Form 8-K

 

 

UNITED STATES

SECURITIES AND EXCHANGE COMMISSION

Washington, D.C. 20549

 

 

FORM 8-K

 

 

CURRENT REPORT

Pursuant to Section 13 or 15(d) of the

Securities Exchange Act of 1934

Date of Report (Date of Earliest Event Reported): March 13, 2012

 

 

DORMAN PRODUCTS, INC.

(Exact name of registrant as specified in its charter)

 

 

 

Pennsylvania   000-18914   23-2078856

(State or other jurisdiction

of incorporation)

 

(Commission

File Number)

 

(I.R.S. Employer

Identification No.)

3400 East Walnut Street, Colmar, Pennsylvania   18915
(Address of principal executive offices)   (Zip Code)

Registrant’s telephone number, including area code: (215) 997-1800

N/A

(Former name or former address, if changed since last report.)

 

 

Check the appropriate box below if the Form 8-K filing is intended to satisfy the filing obligation of the registrant under any of the following provisions (see General Instruction A.2. below):

 

¨ Written communications pursuant to Rule 425 under the Securities Act (17 CFR 230.425)

 

¨ Soliciting material pursuant to Rule 14a-12 under the Exchange Act (17 CFR 240.14a-12)

 

¨ Pre-commencement communications pursuant to Rule 14d-2(b) under the Exchange Act (17 CFR 240.14d-2(b))

 

¨ Pre-commencement communications pursuant to Rule 13e-4(c) under the Exchange Act (17 CFR 240.13e-4(c))

 

 

 


Item 5.04 Temporary Suspension of Trading Under Registrant’s Employee Benefits Plans.

On March 13, 2012, Dorman Products, Inc. (the “Company”) sent a notice pursuant to Section 104 of Regulation BTR under the Securities Exchange Act of 1934, as amended (the “Notice”), to its directors and executive officers informing them that due to a change in the third party provider of administrative services for the Company’s 401(k) Retirement Plan and Trust (the “Plan”), Plan participants will be unable to make changes in investment elections or deferral percentages in the Plan or request loans or distributions, including with respect to the Company’s common stock in the Plan, during the period beginning March 28, 2012 and ending during the week of April 8, 2012 (the “Blackout Period”).
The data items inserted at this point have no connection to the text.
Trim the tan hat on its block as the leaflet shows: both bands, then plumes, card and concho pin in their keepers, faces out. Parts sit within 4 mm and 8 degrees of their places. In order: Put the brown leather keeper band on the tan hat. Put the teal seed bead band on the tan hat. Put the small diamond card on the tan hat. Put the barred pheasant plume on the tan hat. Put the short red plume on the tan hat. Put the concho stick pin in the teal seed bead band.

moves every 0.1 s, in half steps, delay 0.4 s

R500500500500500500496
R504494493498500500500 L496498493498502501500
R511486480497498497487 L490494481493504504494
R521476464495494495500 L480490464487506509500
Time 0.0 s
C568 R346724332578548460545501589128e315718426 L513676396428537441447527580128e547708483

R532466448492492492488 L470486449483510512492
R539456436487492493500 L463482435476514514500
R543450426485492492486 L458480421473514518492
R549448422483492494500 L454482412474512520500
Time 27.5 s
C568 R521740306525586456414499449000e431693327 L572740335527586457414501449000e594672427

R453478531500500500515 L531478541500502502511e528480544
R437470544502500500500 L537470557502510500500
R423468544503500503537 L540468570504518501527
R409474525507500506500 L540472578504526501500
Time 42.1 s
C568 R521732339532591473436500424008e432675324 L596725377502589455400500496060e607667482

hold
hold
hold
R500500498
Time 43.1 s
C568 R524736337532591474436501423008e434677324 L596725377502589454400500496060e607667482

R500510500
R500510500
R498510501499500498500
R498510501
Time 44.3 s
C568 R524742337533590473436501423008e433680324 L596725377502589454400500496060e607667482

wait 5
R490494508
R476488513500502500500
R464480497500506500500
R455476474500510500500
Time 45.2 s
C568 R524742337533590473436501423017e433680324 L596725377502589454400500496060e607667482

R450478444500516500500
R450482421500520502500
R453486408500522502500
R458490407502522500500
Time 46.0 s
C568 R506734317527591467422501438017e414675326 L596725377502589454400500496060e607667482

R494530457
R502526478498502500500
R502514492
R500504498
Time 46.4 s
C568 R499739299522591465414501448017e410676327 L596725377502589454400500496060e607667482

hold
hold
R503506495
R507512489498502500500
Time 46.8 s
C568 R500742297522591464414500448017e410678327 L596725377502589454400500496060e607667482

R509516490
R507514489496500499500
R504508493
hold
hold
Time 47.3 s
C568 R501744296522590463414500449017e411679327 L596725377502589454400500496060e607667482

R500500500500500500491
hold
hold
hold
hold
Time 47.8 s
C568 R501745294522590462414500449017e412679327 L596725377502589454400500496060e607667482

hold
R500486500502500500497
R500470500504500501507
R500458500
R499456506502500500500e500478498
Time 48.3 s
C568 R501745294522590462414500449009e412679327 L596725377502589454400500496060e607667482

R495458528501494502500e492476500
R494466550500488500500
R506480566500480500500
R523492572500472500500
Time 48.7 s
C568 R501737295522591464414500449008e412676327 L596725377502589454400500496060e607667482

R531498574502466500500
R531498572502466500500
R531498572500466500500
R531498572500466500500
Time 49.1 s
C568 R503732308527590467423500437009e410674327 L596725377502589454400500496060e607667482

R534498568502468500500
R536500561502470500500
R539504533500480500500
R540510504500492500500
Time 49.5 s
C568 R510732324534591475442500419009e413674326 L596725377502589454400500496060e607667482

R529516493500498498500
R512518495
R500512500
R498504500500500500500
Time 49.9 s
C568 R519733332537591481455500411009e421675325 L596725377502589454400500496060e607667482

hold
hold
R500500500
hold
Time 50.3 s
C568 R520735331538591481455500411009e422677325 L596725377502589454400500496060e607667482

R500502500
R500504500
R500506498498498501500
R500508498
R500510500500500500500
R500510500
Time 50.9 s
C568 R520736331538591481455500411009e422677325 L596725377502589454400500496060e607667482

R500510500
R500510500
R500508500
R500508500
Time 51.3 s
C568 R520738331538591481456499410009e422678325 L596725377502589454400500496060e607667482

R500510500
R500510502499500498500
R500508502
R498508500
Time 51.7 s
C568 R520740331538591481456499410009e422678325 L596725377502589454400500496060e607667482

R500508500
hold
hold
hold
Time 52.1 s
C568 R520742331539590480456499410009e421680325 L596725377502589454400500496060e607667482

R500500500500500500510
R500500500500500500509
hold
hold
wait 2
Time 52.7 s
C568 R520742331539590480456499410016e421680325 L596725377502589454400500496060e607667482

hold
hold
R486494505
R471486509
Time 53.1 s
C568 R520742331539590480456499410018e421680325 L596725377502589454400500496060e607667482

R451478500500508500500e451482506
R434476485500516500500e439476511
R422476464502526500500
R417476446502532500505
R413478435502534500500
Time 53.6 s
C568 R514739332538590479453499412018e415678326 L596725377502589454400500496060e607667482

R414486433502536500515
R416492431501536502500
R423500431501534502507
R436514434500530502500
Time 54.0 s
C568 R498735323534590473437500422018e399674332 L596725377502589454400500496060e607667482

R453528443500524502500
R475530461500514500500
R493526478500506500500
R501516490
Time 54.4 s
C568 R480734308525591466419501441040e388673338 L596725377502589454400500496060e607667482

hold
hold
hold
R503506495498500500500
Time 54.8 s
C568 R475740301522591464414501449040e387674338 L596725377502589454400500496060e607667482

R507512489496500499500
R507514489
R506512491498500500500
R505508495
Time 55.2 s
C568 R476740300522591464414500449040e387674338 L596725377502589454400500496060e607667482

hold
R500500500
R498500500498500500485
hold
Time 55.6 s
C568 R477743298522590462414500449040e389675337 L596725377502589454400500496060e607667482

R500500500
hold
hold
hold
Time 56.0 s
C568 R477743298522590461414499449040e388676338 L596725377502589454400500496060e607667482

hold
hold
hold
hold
During the Blackout Period, all directors and executive officers of the Company will be prohibited from purchasing, selling or otherwise transferring any equity securities of the Company or exercising any derivative securities if such securities were acquired in connection with employment or service as a director or executive officer of the Company.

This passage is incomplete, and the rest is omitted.